Human hepatocellular carcinoma (HCC) is the fifth most common malignant tumor and the third most prevalent cause of cancer-related mortality globally, especially in East Asia and sub-Saharan Africa [1-3]. In spite of major improvements in early detection, liver surgical resection, and adjuvant therapy, HCC patients still experience high rates of recurrence and poor prognosis, mainly due to the high invasion and metastatic capacities of these cancer cells [4-7]. Molecular studies have revealed a large number of genetic alterations that lead to HCC; however, precise mechanisms responsible for the occurrence and progression of HCC still remain poorly understood [8-10]. Therefore, it is critical to elucidate the mechanisms underlying prognosis prediction as well as novel therapeutic strategies.

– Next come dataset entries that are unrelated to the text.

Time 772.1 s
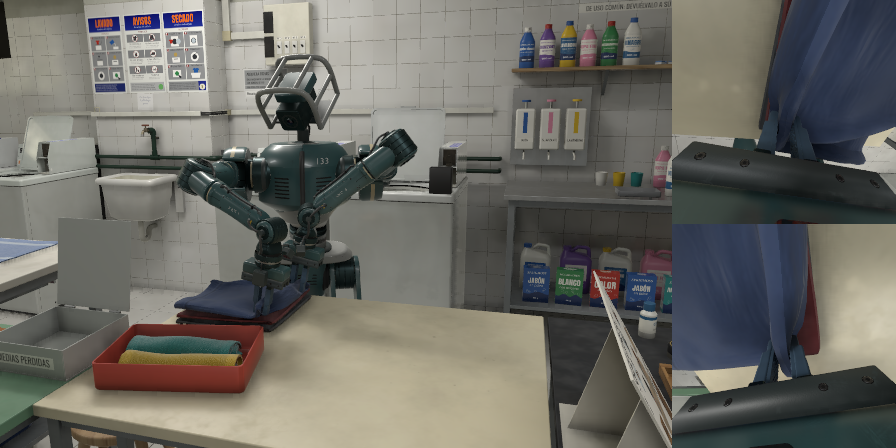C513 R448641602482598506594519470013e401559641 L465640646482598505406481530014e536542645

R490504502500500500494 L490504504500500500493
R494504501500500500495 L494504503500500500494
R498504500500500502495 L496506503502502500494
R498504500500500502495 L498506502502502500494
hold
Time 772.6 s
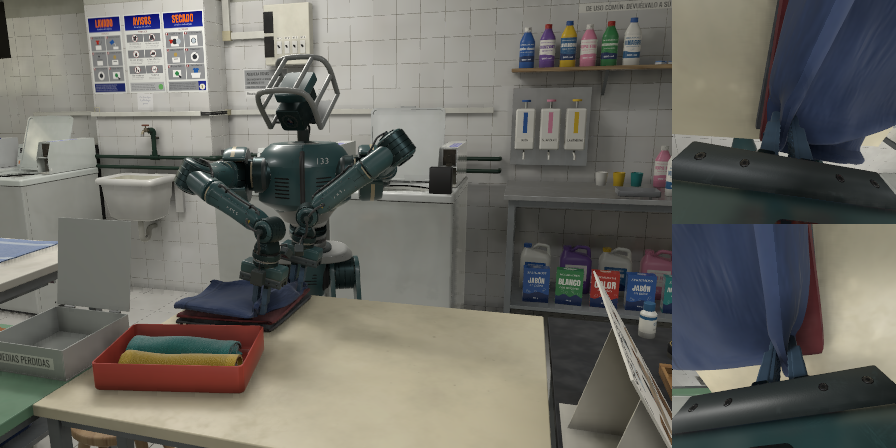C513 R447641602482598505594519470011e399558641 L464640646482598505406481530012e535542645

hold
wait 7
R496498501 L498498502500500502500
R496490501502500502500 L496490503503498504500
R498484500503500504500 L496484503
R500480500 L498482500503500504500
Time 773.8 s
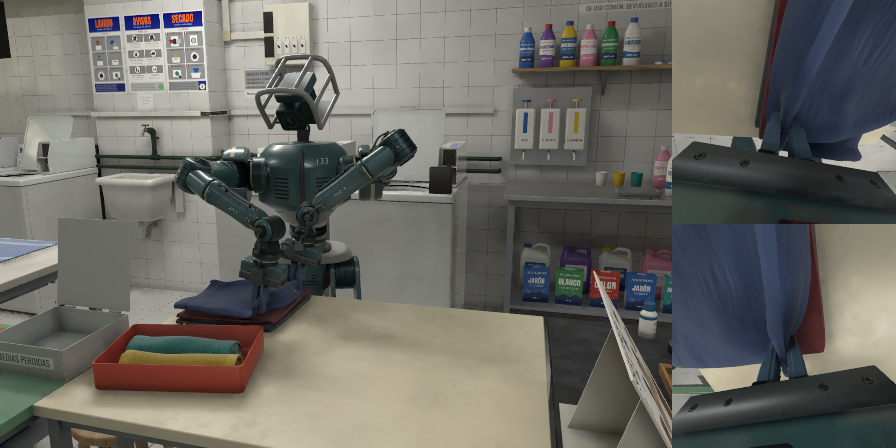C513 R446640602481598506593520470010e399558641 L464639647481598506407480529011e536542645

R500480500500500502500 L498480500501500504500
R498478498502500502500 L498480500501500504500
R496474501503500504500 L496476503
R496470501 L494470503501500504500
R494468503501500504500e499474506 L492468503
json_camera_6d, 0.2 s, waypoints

Forkhead box C2 (FOXC2), a member of the FOX transcription factor superfamily of proteins, was first identified in mice during embryogenesis [11]. Accumulating evidence has shown that FOXC2 is involved in tumor cell proliferation, invasion, differentiation, and cisplatin-resistance [12-15]. In extrahepatic cholangiocarcinoma, FOXC2 acts as an oncogene by regulating the ability to migrate and invade with concomitant upregulation of N-cadherin, MMP-2 and Ang-2, and high FOXC2 expression is associated with a shorter duration of recurrence-free survival and poor prognosis [13]. In colorectal cancer, FOXC2 was found to be upregulated in colorectal cancer tissues and high FOXC2 expression was correlated with aggressive phenotypes and poor survival of patients with colon cancer [14]. FOXC2 was reported to be upregulated in CDDP-resistant ovarian cancer cells and knockdown of FOXC2 could reduce the capacity of migration, invasion, and attachment of a CDDP-resistant ovarian cancer cell reverse epithelial-mesenchymal transition (EMT) phenotype [15]. However, whether FOXC2 participates in the malignant phenotype in HCC remains unclear and needs to be further explored.

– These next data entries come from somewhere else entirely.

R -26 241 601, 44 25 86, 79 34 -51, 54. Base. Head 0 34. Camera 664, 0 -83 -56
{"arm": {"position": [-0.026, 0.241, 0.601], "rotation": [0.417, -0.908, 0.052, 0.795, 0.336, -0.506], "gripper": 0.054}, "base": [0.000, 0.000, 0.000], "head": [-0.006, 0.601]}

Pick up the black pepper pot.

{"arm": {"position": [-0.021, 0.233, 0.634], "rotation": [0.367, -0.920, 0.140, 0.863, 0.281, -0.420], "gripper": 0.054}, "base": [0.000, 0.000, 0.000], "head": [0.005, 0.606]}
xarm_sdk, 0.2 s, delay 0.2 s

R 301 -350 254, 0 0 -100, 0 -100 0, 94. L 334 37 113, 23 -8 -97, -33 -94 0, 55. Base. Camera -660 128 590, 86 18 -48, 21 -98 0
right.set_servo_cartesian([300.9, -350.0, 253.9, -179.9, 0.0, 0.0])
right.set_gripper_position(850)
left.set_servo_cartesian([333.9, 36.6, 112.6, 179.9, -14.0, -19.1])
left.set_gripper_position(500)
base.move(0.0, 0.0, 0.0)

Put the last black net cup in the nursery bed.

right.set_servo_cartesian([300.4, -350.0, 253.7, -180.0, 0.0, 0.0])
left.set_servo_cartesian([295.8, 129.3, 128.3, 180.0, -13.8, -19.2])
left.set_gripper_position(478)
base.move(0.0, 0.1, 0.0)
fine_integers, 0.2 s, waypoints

In this study, we investigated the expression pattern and potential role of FOXC2 in the progression of HCC. Our results suggest that FOXC2 expression is significantly upregulated in HCC tissue when compared with matched adjacent normal tissues, and high expression levels of FOXC2 is associated with worse outcomes in HCC patients. Furthermore, we also explored the role of FOXC2 in HCC cell biological functions and the underlying molecular mechanisms.

Materials and Methods

Tissue samples

A total of 84 tumor tissues and matched adjacent tissues were collected from patients undergoing surgical resection at the Department of Hepatobiliary Surgery, Fuzong Clinical Medical College of Fujian Medical University, between Oct 2008 and May 2011. All HCC patients were histologically diagnosed by staining with hematoxylin and eosin (H and E) by two independent histopathologists. None received any anti-tumor treatment prior to surgery. Written informed consent was obtained from all enrolled patients, and the study was approved by the ethics committee of Fujian Medical University.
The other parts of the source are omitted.